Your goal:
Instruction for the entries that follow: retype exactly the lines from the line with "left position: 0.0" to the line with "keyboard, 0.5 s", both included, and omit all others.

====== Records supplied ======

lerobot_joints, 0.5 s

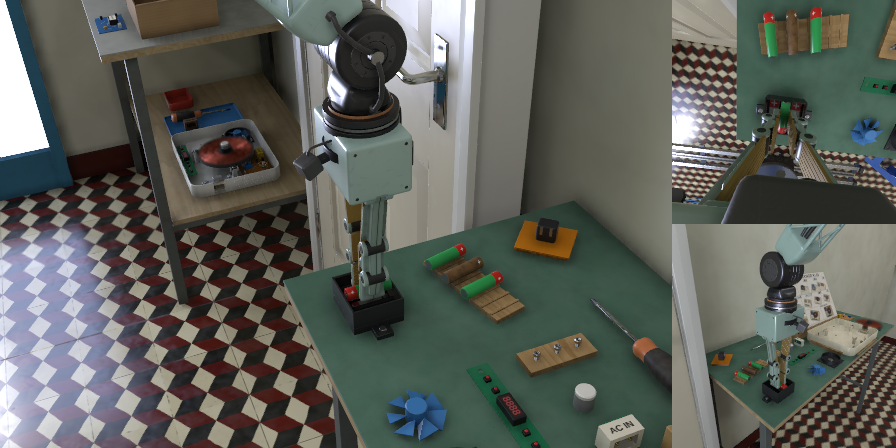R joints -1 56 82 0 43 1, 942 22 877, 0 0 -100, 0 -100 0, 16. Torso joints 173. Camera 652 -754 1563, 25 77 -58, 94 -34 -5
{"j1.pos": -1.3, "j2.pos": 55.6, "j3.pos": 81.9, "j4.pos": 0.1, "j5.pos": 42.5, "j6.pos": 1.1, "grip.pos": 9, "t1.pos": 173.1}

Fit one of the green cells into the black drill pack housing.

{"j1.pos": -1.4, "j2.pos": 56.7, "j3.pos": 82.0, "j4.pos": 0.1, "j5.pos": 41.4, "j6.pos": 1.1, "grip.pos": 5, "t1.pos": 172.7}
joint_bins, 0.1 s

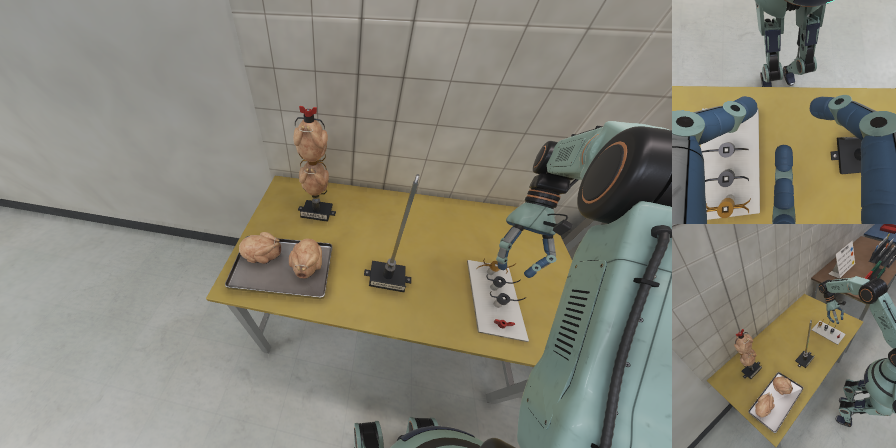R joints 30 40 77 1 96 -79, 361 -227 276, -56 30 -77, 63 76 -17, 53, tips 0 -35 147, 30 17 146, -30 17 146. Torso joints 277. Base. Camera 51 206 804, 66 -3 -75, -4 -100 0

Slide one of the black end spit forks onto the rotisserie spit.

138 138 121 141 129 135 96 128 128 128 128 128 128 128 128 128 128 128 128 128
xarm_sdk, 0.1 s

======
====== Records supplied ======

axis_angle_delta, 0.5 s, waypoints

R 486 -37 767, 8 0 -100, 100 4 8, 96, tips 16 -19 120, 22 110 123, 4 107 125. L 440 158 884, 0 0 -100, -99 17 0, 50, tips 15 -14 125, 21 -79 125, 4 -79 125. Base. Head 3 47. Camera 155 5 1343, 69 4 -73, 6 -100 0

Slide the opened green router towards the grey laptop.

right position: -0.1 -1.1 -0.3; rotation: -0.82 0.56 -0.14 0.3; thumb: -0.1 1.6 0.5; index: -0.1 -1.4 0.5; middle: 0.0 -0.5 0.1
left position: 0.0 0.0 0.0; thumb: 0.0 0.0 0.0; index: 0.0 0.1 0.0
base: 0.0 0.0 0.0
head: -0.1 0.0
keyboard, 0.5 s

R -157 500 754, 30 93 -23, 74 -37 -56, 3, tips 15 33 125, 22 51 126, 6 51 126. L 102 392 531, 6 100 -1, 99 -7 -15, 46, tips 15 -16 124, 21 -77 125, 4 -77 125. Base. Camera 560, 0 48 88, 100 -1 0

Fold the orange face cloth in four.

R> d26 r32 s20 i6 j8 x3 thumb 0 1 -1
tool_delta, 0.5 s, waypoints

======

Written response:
left position: 0.0 0.0 0.0; thumb: 0.0 0.0 0.0; index: 0.0 0.1 0.0
base: 0.0 0.0 0.0
head: -0.1 0.0
keyboard, 0.5 s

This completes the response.